Boullier: Nie ma opóźnień w przygotowaniu nowego bolidu McLarena

Francuz potwierdził, że zespół musiał dostosować niektóre obszary konstrukcji do silnika Renault.
05.02.1813:51
Nataniel Piórkowski
1599wyświetlenia
Embed from Getty Images

Eric Boulier podkreśla, że pomimo zmiany dostawcy jednostek napędowych McLaren nie ma żadnych opóźnień w przygotowaniu bolidu MCL33 do pierwszych zimowych testów.
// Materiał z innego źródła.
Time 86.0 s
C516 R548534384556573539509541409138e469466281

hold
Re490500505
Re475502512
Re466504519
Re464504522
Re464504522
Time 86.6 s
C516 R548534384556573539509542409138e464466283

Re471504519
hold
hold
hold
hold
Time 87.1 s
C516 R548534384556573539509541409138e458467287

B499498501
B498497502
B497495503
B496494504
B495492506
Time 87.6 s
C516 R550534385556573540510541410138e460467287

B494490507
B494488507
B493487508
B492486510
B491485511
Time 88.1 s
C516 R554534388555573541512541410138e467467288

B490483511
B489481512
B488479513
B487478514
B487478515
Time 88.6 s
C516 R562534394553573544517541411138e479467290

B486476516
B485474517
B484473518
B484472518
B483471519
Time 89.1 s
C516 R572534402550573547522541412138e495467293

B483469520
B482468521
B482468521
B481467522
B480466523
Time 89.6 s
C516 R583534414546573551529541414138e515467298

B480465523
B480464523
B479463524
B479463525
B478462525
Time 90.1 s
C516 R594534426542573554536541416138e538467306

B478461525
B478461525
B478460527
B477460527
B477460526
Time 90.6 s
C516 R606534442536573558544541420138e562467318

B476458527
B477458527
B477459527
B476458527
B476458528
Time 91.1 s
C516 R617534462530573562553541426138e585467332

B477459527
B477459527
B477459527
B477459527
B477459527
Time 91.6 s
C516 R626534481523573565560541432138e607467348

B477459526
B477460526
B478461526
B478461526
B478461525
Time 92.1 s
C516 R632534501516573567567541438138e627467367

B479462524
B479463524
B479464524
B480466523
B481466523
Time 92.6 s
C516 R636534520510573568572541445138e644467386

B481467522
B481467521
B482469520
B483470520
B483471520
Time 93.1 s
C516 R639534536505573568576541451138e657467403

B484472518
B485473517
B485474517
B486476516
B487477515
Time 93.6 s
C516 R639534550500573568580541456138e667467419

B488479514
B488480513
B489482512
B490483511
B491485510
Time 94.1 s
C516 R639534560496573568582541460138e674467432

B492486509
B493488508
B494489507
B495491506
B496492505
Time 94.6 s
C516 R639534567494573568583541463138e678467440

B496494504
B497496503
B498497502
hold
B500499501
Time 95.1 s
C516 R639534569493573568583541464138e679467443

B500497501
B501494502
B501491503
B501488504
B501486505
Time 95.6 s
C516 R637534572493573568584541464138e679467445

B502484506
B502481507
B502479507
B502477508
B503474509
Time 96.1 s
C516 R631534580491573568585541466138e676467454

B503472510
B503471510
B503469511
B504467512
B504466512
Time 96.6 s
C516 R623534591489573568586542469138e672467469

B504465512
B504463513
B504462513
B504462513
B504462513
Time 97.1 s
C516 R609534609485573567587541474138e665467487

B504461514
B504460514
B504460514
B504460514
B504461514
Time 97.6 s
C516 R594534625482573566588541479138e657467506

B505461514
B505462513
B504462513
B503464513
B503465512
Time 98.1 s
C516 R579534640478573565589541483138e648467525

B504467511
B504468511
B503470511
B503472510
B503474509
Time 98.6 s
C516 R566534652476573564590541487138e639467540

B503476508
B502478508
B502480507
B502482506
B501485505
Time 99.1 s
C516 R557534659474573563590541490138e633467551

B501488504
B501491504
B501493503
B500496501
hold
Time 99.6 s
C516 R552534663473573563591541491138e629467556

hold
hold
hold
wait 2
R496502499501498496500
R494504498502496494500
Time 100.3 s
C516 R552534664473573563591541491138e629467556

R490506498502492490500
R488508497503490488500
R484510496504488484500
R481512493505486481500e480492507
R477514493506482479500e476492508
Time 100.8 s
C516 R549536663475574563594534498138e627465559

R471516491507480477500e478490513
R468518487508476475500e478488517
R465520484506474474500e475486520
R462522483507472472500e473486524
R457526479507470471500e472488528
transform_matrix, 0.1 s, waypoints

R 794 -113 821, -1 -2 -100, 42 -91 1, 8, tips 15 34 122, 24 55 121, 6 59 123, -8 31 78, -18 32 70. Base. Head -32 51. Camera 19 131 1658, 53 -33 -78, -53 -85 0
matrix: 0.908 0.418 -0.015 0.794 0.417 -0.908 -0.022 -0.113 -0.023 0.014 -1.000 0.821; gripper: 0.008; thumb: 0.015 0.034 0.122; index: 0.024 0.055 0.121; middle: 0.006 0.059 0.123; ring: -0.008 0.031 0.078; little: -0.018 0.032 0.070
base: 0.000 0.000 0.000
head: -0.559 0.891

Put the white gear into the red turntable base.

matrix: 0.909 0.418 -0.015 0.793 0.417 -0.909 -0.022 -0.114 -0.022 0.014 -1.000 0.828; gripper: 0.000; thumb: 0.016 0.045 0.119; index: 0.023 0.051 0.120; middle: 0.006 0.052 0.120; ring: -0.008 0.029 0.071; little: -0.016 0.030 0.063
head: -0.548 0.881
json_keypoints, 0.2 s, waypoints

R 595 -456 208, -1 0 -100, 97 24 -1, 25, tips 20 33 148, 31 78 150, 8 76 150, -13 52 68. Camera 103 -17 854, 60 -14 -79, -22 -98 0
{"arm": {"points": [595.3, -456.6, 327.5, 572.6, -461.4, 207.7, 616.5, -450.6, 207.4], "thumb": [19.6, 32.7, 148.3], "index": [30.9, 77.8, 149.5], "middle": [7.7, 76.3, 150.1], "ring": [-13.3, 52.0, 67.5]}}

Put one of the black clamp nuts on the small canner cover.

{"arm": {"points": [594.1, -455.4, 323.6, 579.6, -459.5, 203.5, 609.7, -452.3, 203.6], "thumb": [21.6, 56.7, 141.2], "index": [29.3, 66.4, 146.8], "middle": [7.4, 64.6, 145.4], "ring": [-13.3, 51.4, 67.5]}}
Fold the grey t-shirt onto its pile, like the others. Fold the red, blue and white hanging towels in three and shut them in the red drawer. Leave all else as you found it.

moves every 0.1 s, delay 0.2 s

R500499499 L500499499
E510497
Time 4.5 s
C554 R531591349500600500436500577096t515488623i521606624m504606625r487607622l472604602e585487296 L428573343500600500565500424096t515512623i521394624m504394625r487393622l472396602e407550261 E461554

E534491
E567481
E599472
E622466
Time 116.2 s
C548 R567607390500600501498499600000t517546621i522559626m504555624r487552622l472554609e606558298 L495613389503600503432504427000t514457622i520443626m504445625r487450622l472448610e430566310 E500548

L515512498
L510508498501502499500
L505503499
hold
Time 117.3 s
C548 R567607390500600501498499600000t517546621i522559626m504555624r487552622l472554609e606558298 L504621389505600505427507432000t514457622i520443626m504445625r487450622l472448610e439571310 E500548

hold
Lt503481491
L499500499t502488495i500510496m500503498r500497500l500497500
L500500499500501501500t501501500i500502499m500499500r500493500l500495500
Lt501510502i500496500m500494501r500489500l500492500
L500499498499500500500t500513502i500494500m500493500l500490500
We wrześniu ubiegłego roku team z Woking ogłosił decyzję o zakończeniu współpracy z Hondą po sezonie 2017. Od tego roku McLaren będzie korzystał z silników Renault, licząc na dokonanie dużych postępów i odbudowanie wizerunku ekipy poprzez powrót do walki o miejsca w czołówce.

Zmiana dostawcy silników z Hondy na Renault nie zgotowała nam dodatkowych obciążeń. Musieliśmy jednak obrać inne podejście, bo silnik Renault charakteryzuje się inną konfiguracją. Z tego względu zostaliśmy zmuszeni do przeprojektowania niektórych części bolidu. Turbosprężarka Renault to jeden osoby element. W przypadku Hondy była ona podzielona na dwie części znajdujące się po obu stronach jednostki, a to wpływa na rozkład masy - wyjaśniał Boullier w rozmowie z L'Equipe.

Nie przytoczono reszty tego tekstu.